Prompt - 3D racing game:
Design and create a 3D highway racing game. The game must feature 3D graphics in any style you choose. A Start Screen that allows the user to select the car they will use. The user may select from three potential options as follows: A Sports Car, A Sedan, An option of your choosing. Each Car must have realistic limitations on its performance (e.g., top speed, acceleration, handling), which should also be displayed graphically on the car selection screen.
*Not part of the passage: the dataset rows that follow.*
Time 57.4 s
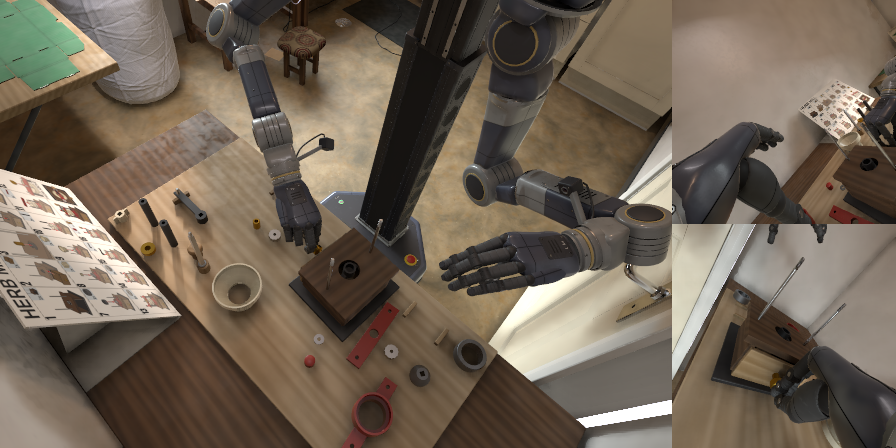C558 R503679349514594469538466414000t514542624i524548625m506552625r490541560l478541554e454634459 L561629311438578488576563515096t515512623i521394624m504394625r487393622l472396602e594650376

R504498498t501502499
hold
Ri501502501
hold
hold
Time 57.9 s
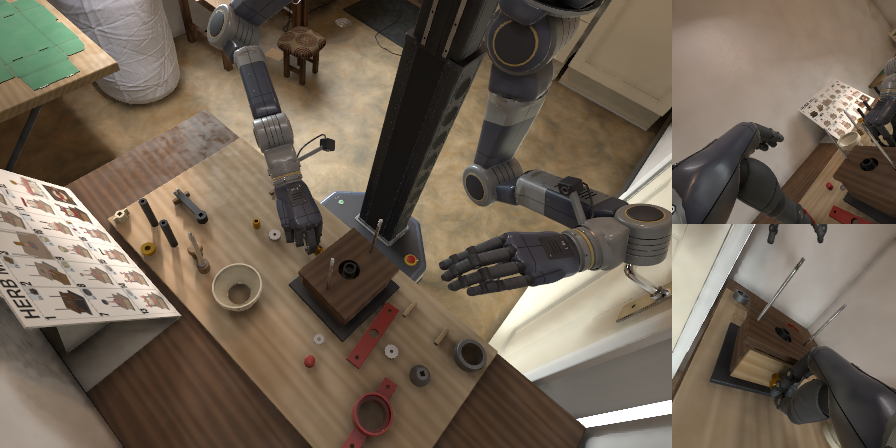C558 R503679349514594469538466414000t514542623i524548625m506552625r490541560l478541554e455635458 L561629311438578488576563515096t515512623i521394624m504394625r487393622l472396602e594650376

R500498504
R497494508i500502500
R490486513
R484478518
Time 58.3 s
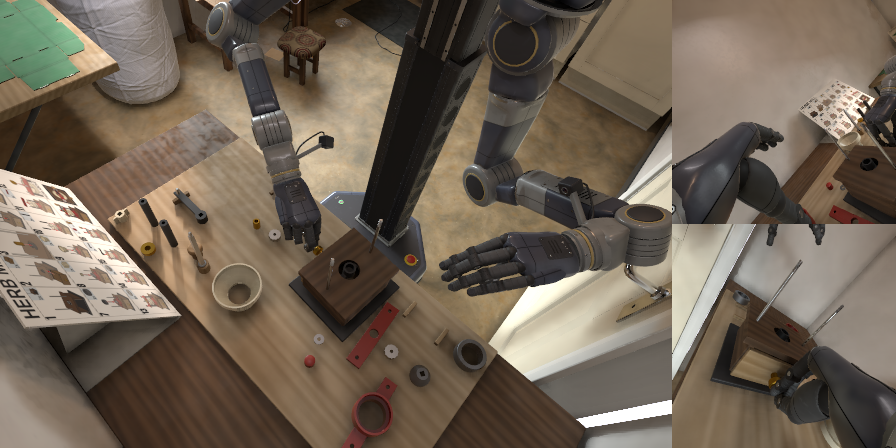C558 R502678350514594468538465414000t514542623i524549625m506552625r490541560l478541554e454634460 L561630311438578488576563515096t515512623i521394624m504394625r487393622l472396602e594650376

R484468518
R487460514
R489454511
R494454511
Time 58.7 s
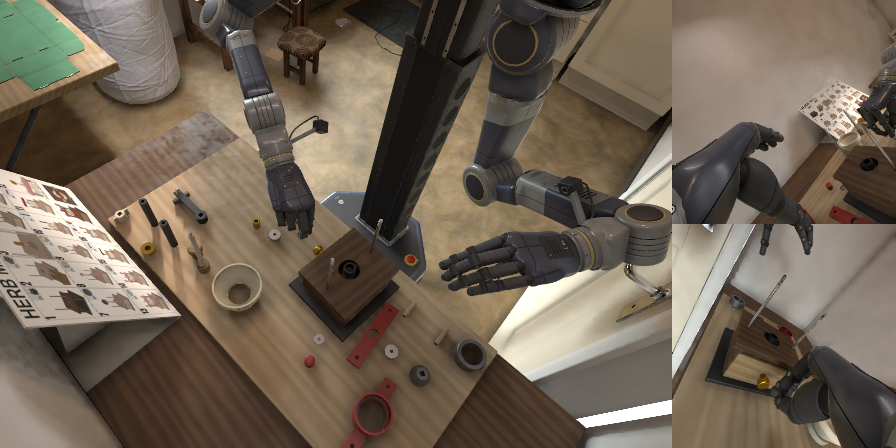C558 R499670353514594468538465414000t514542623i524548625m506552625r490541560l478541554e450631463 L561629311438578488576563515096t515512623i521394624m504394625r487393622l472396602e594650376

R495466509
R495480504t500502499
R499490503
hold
Once the car is selected and the game starts, the player's car will begin driving on a busy highway. The player must navigate through dynamic traffic, swerving between lanes to avoid collisions. There MUST be a visible "nitrous oxide" or speed boost effect when used, as well as functional damage implementation for the player's car from collisions. If the player successfully navigates through the traffic for a set distance/time, the level repeats with increased difficulty (e.g., denser traffic, higher speeds, adverse weather). If the player's car sustains critical damage or crashes, the vehicle becomes uncontrollable (e.g., spins out, rolls over), and the screen returns to the home screen following a 2-second black screen. You may use any library for this implementation, but it must be contained within a single script, and be able to be opened and played in the Chrome browser.
Prompt - rotating 3D globe:
Create a single HTML file that sets up a basic Three.js scene with a rotating 3D globe. The globe should have high detail (64 segments), use a placeholder texture for the Earth's surface, and include ambient and directional lighting for realistic shading. Implement smooth rotation animation around the Y-axis, handle window resizing to maintain proper proportions, and use antialiasing for smoother edges. Explanation: Scene Setup: Initializes the scene, camera, and renderer with antialiasing. Sphere Geometry: Creates a high-detail sphere geometry (64 segments). Texture: Loads a placeholder texture using THREE. TextureLoader. Material & Mesh: Applies the texture to the sphere material and creates a mesh for the
globe. Lighting: Adds ambient and directional lights to enhance the scene's realism. Animation: Continuously rotates the globe around its Y-axis. Resize Handling : Adjusts the renderer size and camera aspect ratio when the window is resized.